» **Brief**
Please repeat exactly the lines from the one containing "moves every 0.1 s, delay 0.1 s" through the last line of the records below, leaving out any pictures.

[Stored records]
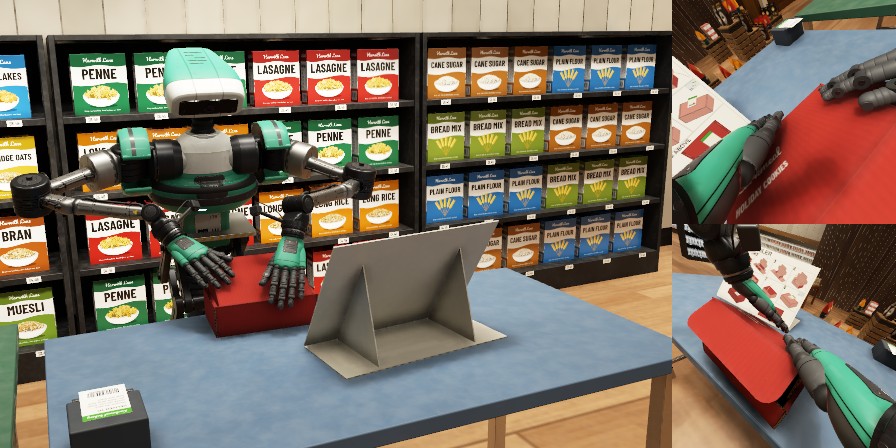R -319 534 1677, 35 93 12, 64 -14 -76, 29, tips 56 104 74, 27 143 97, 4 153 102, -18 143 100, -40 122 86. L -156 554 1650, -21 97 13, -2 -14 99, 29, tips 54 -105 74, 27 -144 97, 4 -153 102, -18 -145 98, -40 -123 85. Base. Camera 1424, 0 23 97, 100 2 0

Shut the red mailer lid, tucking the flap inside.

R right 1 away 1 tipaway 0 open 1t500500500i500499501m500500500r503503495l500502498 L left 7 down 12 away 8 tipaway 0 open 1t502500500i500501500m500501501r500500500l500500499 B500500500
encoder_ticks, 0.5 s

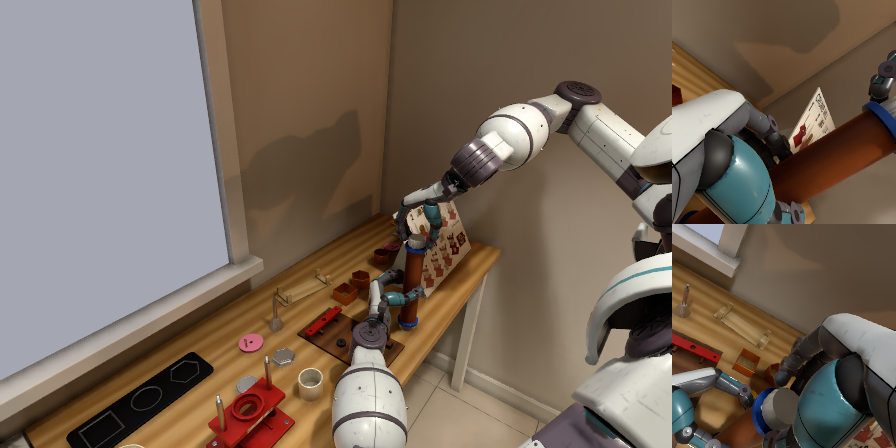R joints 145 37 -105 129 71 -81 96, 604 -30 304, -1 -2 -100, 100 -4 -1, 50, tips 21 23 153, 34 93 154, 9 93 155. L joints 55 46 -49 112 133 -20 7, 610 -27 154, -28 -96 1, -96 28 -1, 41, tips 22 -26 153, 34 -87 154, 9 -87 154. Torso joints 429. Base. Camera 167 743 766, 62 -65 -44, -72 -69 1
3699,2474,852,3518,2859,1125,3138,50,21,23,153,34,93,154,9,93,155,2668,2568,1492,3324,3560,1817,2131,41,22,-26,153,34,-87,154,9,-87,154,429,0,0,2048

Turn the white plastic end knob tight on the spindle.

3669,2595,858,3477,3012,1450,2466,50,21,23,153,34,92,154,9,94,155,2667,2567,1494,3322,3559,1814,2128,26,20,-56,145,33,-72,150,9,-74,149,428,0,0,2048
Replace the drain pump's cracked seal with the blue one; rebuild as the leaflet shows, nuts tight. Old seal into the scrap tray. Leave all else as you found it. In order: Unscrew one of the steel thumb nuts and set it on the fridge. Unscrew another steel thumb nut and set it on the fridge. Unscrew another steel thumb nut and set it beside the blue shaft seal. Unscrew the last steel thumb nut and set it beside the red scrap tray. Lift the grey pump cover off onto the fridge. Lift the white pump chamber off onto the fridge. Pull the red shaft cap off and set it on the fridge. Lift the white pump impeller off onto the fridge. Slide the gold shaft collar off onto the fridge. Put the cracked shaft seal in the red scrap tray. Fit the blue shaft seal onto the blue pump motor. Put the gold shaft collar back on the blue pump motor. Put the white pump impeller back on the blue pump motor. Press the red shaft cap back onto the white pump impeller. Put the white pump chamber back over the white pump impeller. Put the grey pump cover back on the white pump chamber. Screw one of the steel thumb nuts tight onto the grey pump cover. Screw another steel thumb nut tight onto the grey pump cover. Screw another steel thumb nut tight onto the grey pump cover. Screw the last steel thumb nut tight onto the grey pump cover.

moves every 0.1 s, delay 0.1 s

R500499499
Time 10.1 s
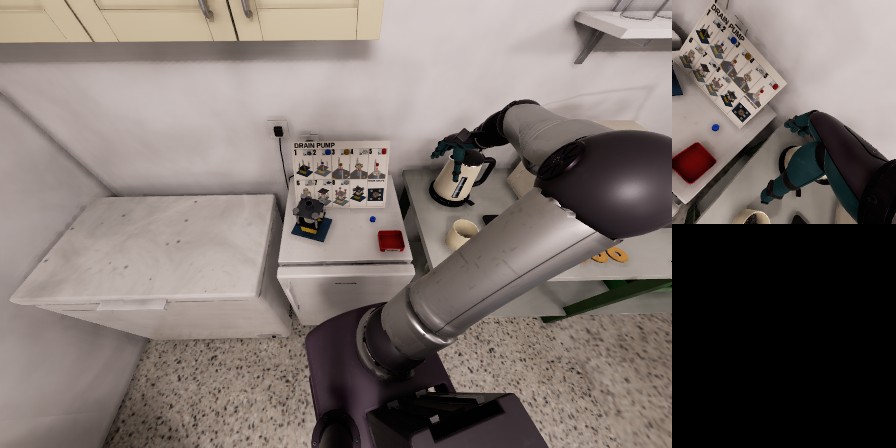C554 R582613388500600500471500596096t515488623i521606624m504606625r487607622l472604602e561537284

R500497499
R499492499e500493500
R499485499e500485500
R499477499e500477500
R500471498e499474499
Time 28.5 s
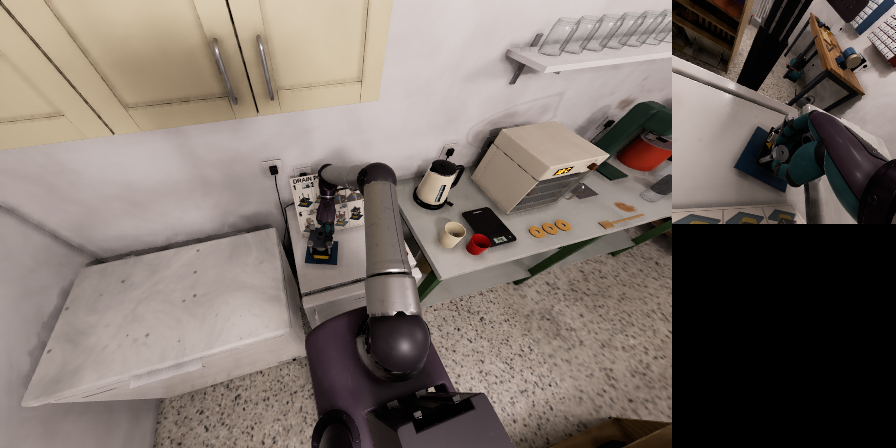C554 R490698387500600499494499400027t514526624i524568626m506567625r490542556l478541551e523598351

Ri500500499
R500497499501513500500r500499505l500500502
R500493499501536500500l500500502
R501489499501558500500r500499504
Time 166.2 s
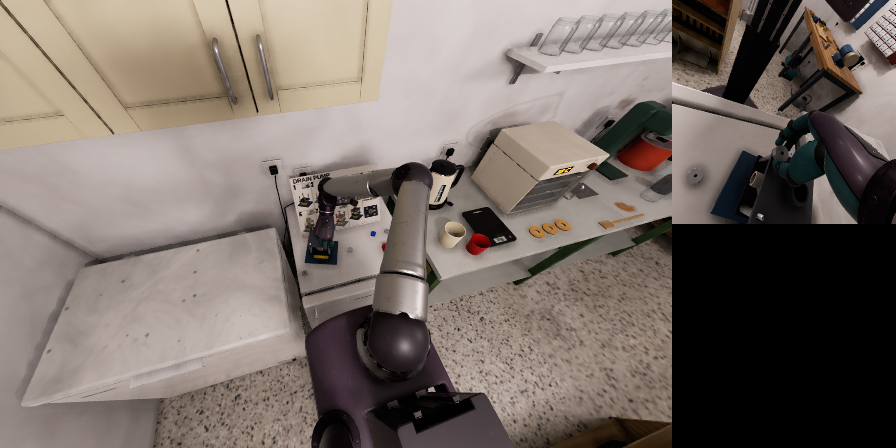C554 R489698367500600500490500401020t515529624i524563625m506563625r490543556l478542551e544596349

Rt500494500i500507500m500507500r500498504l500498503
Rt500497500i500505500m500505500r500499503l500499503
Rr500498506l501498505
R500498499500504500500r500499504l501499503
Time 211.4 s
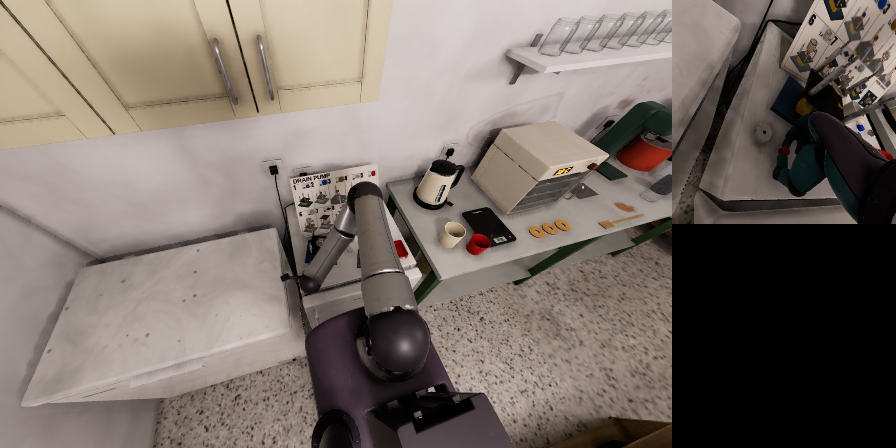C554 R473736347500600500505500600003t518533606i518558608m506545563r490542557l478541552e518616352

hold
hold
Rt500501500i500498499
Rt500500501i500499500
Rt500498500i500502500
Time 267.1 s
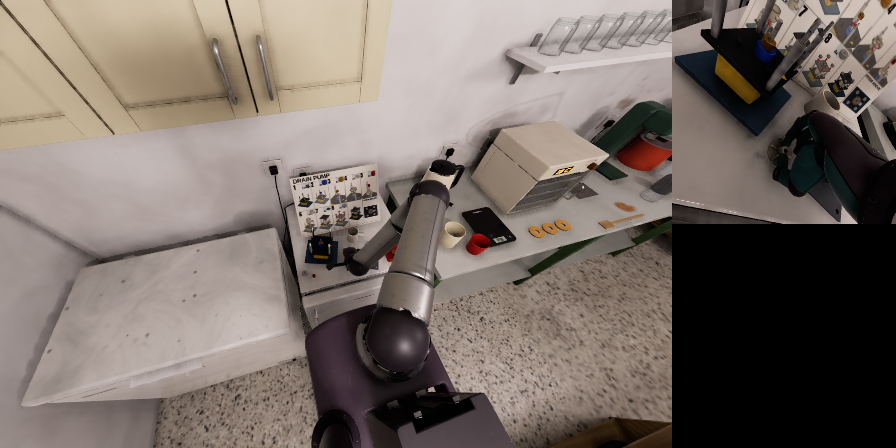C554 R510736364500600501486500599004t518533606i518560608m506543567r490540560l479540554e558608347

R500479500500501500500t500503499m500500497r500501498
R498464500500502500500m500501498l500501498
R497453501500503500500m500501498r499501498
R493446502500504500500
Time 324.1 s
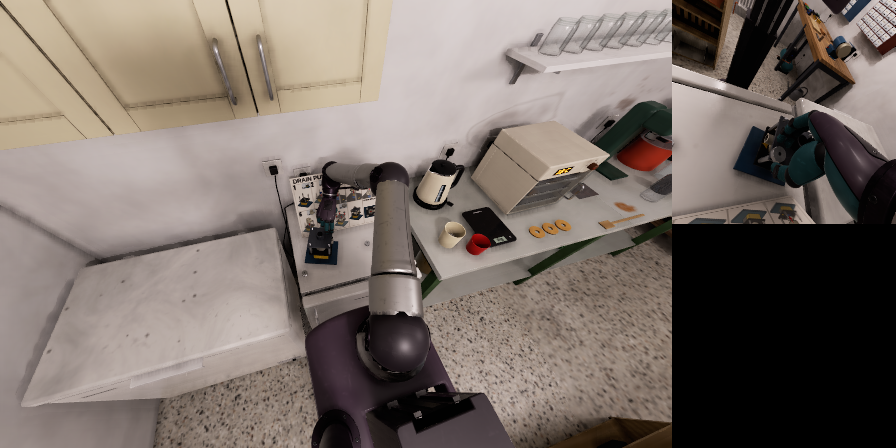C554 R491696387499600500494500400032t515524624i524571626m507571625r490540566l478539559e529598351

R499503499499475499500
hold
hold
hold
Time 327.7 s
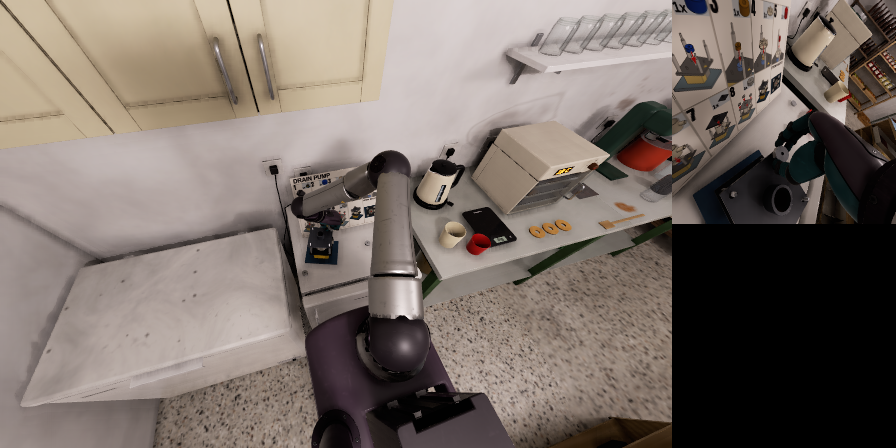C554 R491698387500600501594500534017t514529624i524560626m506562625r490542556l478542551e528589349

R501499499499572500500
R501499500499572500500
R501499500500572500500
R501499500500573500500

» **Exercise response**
moves every 0.1 s, delay 0.1 s

R500499499
Time 10.1 s
C554 R582613388500600500471500596096t515488623i521606624m504606625r487607622l472604602e561537284

R500497499
R499492499e500493500
R499485499e500485500
R499477499e500477500
R500471498e499474499
Time 28.5 s
C554 R490698387500600499494499400027t514526624i524568626m506567625r490542556l478541551e523598351

Ri500500499
R500497499501513500500r500499505l500500502
R500493499501536500500l500500502
R501489499501558500500r500499504
Time 166.2 s
C554 R489698367500600500490500401020t515529624i524563625m506563625r490543556l478542551e544596349

Rt500494500i500507500m500507500r500498504l500498503
Rt500497500i500505500m500505500r500499503l500499503
Rr500498506l501498505
R500498499500504500500r500499504l501499503
Time 211.4 s
C554 R473736347500600500505500600003t518533606i518558608m506545563r490542557l478541552e518616352

hold
hold
Rt500501500i500498499
Rt500500501i500499500
Rt500498500i500502500
Time 267.1 s
C554 R510736364500600501486500599004t518533606i518560608m506543567r490540560l479540554e558608347

R500479500500501500500t500503499m500500497r500501498
R498464500500502500500m500501498l500501498
R497453501500503500500m500501498r499501498
R493446502500504500500
Time 324.1 s
C554 R491696387499600500494500400032t515524624i524571626m507571625r490540566l478539559e529598351

R499503499499475499500
hold
hold
hold
Time 327.7 s
C554 R491698387500600501594500534017t514529624i524560626m506562625r490542556l478542551e528589349

R501499499499572500500
R501499500499572500500
R501499500500572500500
R501499500500573500500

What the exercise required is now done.